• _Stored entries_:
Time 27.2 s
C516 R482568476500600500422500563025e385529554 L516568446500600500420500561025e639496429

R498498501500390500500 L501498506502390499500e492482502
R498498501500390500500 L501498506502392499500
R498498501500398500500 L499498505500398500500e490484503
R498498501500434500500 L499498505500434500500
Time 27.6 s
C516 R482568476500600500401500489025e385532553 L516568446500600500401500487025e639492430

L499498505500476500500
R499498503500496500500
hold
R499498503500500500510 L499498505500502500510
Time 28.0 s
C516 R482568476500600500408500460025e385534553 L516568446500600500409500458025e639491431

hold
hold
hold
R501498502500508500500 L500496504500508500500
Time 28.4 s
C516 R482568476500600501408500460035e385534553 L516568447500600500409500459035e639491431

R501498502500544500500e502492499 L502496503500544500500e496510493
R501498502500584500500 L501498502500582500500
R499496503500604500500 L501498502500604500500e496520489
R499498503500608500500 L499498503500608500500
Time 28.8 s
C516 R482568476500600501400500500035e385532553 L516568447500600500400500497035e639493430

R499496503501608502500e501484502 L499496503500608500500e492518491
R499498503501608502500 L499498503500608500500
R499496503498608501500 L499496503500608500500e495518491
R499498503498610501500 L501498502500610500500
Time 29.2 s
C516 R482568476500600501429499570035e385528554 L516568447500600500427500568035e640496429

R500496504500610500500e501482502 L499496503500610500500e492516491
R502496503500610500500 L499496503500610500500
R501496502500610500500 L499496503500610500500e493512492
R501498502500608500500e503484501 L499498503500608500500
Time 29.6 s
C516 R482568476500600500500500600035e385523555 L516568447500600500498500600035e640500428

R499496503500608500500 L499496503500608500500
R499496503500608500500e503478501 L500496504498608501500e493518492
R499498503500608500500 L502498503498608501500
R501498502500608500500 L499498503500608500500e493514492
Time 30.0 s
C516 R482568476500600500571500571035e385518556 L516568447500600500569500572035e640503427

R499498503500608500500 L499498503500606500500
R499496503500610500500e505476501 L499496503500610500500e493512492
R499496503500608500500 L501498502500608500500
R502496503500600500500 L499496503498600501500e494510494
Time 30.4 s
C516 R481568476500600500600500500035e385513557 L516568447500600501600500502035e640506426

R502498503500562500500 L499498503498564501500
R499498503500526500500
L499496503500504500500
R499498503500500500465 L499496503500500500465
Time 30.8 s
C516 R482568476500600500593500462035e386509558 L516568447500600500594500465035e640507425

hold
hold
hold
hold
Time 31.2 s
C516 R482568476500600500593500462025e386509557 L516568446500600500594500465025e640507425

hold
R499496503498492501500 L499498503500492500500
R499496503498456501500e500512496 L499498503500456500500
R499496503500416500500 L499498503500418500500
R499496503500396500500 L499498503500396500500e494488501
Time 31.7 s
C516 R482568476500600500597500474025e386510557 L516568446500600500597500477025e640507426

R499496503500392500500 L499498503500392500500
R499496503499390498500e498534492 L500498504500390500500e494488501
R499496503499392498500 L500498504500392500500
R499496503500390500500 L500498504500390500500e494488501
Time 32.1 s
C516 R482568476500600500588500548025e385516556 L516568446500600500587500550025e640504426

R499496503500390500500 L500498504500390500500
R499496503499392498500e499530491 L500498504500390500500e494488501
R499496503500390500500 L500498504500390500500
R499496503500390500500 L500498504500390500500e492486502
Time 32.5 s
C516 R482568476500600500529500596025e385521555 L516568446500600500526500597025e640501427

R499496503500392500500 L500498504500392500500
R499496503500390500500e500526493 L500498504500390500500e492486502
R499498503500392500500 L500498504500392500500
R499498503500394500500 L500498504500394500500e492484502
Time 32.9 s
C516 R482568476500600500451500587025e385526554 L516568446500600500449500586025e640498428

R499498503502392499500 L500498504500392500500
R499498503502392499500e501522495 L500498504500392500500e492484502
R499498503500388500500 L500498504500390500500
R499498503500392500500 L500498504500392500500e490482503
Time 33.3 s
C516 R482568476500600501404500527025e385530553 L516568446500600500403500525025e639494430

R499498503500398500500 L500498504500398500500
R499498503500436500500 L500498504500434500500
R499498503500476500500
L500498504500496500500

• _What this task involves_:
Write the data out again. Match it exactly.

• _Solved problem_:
Time 27.2 s
C516 R482568476500600500422500563025e385529554 L516568446500600500420500561025e639496429

R498498501500390500500 L501498506502390499500e492482502
R498498501500390500500 L501498506502392499500
R498498501500398500500 L499498505500398500500e490484503
R498498501500434500500 L499498505500434500500
Time 27.6 s
C516 R482568476500600500401500489025e385532553 L516568446500600500401500487025e639492430

L499498505500476500500
R499498503500496500500
hold
R499498503500500500510 L499498505500502500510
Time 28.0 s
C516 R482568476500600500408500460025e385534553 L516568446500600500409500458025e639491431

hold
hold
hold
R501498502500508500500 L500496504500508500500
Time 28.4 s
C516 R482568476500600501408500460035e385534553 L516568447500600500409500459035e639491431

R501498502500544500500e502492499 L502496503500544500500e496510493
R501498502500584500500 L501498502500582500500
R499496503500604500500 L501498502500604500500e496520489
R499498503500608500500 L499498503500608500500
Time 28.8 s
C516 R482568476500600501400500500035e385532553 L516568447500600500400500497035e639493430

R499496503501608502500e501484502 L499496503500608500500e492518491
R499498503501608502500 L499498503500608500500
R499496503498608501500 L499496503500608500500e495518491
R499498503498610501500 L501498502500610500500
Time 29.2 s
C516 R482568476500600501429499570035e385528554 L516568447500600500427500568035e640496429

R500496504500610500500e501482502 L499496503500610500500e492516491
R502496503500610500500 L499496503500610500500
R501496502500610500500 L499496503500610500500e493512492
R501498502500608500500e503484501 L499498503500608500500
Time 29.6 s
C516 R482568476500600500500500600035e385523555 L516568447500600500498500600035e640500428

R499496503500608500500 L499496503500608500500
R499496503500608500500e503478501 L500496504498608501500e493518492
R499498503500608500500 L502498503498608501500
R501498502500608500500 L499498503500608500500e493514492
Time 30.0 s
C516 R482568476500600500571500571035e385518556 L516568447500600500569500572035e640503427

R499498503500608500500 L499498503500606500500
R499496503500610500500e505476501 L499496503500610500500e493512492
R499496503500608500500 L501498502500608500500
R502496503500600500500 L499496503498600501500e494510494
Time 30.4 s
C516 R481568476500600500600500500035e385513557 L516568447500600501600500502035e640506426

R502498503500562500500 L499498503498564501500
R499498503500526500500
L499496503500504500500
R499498503500500500465 L499496503500500500465
Time 30.8 s
C516 R482568476500600500593500462035e386509558 L516568447500600500594500465035e640507425

hold
hold
hold
hold
Time 31.2 s
C516 R482568476500600500593500462025e386509557 L516568446500600500594500465025e640507425

hold
R499496503498492501500 L499498503500492500500
R499496503498456501500e500512496 L499498503500456500500
R499496503500416500500 L499498503500418500500
R499496503500396500500 L499498503500396500500e494488501
Time 31.7 s
C516 R482568476500600500597500474025e386510557 L516568446500600500597500477025e640507426

R499496503500392500500 L499498503500392500500
R499496503499390498500e498534492 L500498504500390500500e494488501
R499496503499392498500 L500498504500392500500
R499496503500390500500 L500498504500390500500e494488501
Time 32.1 s
C516 R482568476500600500588500548025e385516556 L516568446500600500587500550025e640504426

R499496503500390500500 L500498504500390500500
R499496503499392498500e499530491 L500498504500390500500e494488501
R499496503500390500500 L500498504500390500500
R499496503500390500500 L500498504500390500500e492486502
Time 32.5 s
C516 R482568476500600500529500596025e385521555 L516568446500600500526500597025e640501427

R499496503500392500500 L500498504500392500500
R499496503500390500500e500526493 L500498504500390500500e492486502
R499498503500392500500 L500498504500392500500
R499498503500394500500 L500498504500394500500e492484502
Time 32.9 s
C516 R482568476500600500451500587025e385526554 L516568446500600500449500586025e640498428

R499498503502392499500 L500498504500392500500
R499498503502392499500e501522495 L500498504500392500500e492484502
R499498503500388500500 L500498504500390500500
R499498503500392500500 L500498504500392500500e490482503
Time 33.3 s
C516 R482568476500600501404500527025e385530553 L516568446500600500403500525025e639494430

R499498503500398500500 L500498504500398500500
R499498503500436500500 L500498504500434500500
R499498503500476500500
L500498504500496500500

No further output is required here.